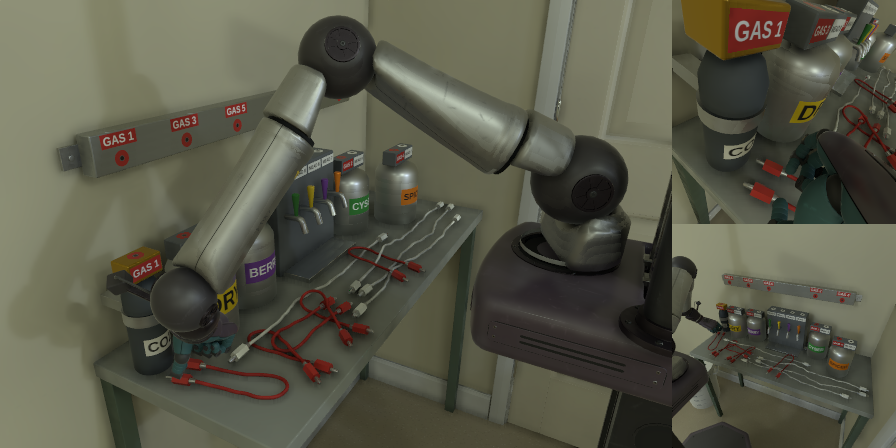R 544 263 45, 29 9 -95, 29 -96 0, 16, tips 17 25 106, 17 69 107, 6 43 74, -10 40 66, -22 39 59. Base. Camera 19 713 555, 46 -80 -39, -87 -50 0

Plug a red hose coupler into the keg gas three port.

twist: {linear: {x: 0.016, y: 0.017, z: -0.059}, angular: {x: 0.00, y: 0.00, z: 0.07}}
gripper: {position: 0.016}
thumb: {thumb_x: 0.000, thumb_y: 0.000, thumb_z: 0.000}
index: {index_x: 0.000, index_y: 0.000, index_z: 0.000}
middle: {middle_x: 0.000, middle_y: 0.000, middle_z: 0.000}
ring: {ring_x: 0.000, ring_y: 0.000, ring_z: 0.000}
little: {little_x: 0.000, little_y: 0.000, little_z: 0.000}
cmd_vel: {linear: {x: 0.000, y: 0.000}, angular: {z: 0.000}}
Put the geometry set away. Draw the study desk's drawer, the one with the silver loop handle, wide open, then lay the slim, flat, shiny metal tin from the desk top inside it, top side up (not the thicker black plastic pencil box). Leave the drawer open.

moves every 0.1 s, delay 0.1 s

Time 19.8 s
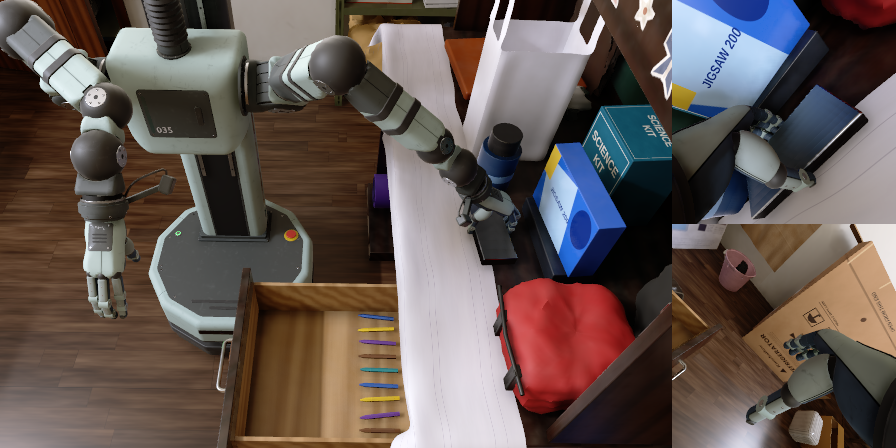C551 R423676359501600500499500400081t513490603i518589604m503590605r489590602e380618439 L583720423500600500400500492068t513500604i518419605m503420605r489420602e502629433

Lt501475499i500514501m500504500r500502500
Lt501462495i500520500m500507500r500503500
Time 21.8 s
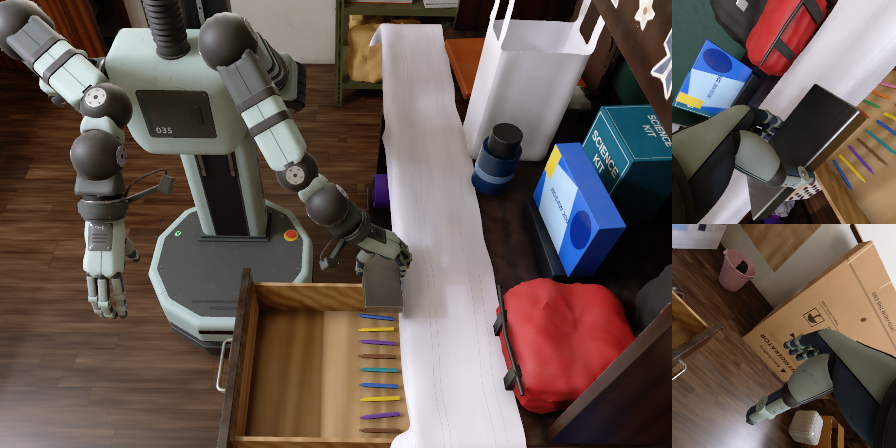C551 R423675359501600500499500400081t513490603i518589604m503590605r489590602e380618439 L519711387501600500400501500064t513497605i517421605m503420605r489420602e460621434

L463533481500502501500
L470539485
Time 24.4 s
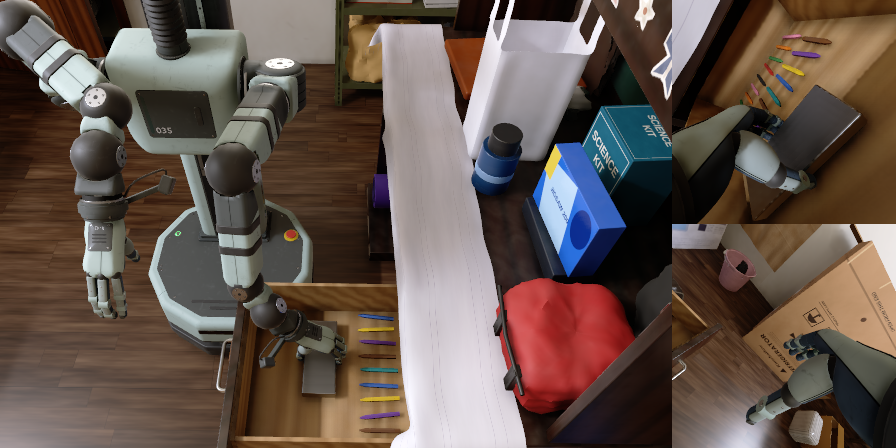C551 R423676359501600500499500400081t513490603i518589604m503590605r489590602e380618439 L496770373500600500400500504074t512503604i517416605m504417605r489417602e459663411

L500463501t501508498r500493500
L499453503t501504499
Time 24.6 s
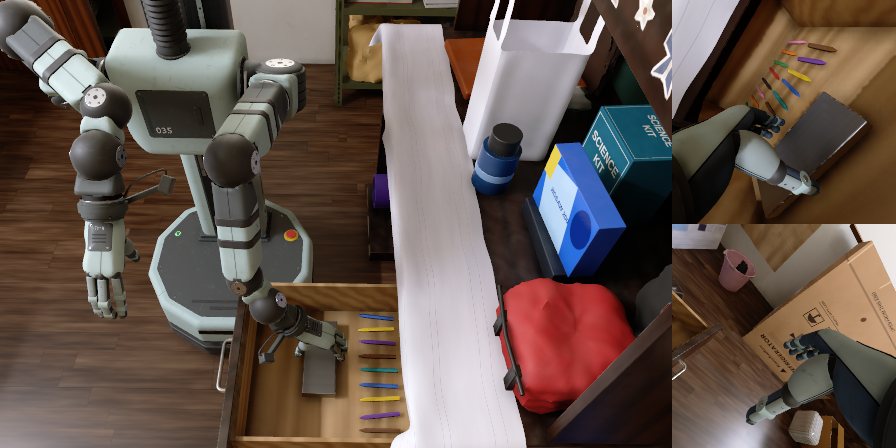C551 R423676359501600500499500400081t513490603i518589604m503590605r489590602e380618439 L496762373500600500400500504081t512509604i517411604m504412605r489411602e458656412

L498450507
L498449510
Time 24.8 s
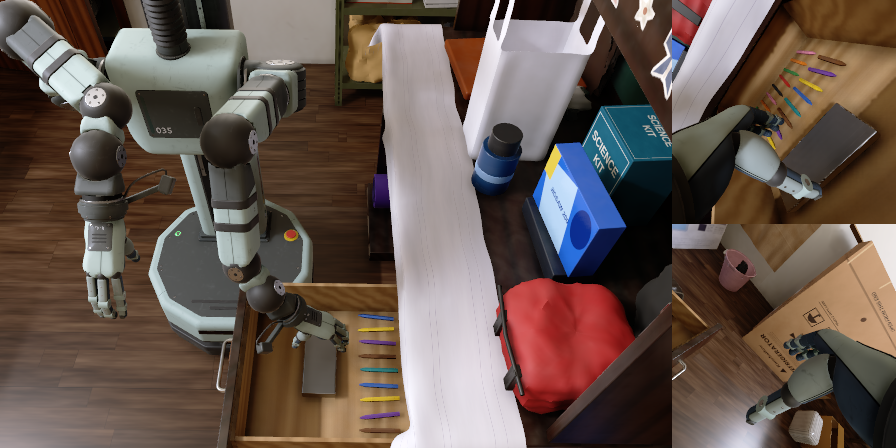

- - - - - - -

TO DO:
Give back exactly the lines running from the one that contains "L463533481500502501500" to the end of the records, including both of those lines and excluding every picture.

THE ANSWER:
L463533481500502501500
L470539485
Time 24.4 s
C551 R423676359501600500499500400081t513490603i518589604m503590605r489590602e380618439 L496770373500600500400500504074t512503604i517416605m504417605r489417602e459663411

L500463501t501508498r500493500
L499453503t501504499
Time 24.6 s
C551 R423676359501600500499500400081t513490603i518589604m503590605r489590602e380618439 L496762373500600500400500504081t512509604i517411604m504412605r489411602e458656412

L498450507
L498449510
Time 24.8 s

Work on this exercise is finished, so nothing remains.